Я на спине доставляла в поле обед работникам. В полдень, накормив их, я присоединялась к их работе. Во время работы мы просили тех, кто умел хорошо петь, спеть для нас. Мы обожали пение. Работники пели, медленно шагая домой после заката часов в пять или шесть вечера.

Но я после работы всегда чуть ли не бегом бежала домой, боясь, что свекровь отругает меня. Приходилось спешить, чтобы приготовить ужин для семьи и слуг. Свекровь не утруждала себя даже растопкой печи. Если я не успевала приготовить ужин, она меня била. После ее смерти я довольно редко работала в поле, так как необходимо было присматривать за домом и детьми.

Первые несколько лет после того, как я вышла замуж, мне приходилось довольствоваться тремя-четырьмя часами сна. Когда же мы отправлялись на мельницу молоть зерно, что занимало восемь-десять дней, мы вообще обходились без сна. Мы мололи с часа ночи до самого восхода солнца, а потом начиналась наша обычная дневная работа.
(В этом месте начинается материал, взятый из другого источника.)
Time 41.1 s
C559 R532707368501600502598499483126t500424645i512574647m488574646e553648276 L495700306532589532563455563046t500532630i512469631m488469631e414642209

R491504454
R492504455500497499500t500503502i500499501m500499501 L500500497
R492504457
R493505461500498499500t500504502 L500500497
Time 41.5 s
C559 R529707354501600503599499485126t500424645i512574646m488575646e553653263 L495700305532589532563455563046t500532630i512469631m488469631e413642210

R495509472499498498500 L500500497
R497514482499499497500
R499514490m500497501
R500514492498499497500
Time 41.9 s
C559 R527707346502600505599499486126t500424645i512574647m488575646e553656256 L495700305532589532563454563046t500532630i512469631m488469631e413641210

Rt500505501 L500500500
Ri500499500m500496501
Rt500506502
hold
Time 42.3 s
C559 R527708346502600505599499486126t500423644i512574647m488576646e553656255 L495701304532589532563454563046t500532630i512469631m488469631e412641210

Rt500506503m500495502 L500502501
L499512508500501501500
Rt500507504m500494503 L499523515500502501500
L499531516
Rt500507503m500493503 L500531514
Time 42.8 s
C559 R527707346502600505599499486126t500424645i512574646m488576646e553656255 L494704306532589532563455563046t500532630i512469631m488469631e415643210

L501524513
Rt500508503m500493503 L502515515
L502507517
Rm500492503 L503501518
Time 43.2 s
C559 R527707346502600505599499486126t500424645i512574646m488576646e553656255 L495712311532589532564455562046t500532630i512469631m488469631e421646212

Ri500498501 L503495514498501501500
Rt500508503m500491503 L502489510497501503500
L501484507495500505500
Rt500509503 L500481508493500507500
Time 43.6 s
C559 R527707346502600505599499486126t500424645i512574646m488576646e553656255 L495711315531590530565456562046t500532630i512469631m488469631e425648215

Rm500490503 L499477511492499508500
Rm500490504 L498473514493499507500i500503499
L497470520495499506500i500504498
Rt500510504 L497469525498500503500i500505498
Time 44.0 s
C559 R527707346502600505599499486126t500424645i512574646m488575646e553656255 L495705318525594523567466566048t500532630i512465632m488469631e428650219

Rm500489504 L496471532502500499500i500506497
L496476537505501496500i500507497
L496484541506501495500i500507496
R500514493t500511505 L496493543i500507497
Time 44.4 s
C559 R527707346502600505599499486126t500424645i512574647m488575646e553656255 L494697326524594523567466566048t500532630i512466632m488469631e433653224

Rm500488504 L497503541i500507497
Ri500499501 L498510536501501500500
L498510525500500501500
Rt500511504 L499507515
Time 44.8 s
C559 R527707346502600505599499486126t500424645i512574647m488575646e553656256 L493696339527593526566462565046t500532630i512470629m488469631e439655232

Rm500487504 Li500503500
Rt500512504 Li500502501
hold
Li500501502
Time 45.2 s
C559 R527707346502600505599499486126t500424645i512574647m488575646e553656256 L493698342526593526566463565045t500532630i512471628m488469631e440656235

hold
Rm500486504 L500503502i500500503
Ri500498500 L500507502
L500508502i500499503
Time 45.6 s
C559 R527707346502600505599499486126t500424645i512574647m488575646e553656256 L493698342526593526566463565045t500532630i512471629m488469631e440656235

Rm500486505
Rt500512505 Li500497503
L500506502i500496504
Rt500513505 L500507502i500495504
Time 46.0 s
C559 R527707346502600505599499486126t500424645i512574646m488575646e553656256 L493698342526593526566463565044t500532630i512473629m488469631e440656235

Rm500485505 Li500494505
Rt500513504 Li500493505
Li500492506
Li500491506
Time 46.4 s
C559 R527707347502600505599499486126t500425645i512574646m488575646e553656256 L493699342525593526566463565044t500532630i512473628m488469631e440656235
Я очень уставала. Иногда, когда я ходила собирать навоз для канга, я садилась на обочине дороги, чтобы перехватить несколько мгновений сна. Изредка от жестокого переутомления я позволяла себе пролить несколько слезинок, но гордость никогда не позволяла мне плакать на людях. В те тяжелые годы я никогда и никому, даже мужу, не говорила о своих страданиях.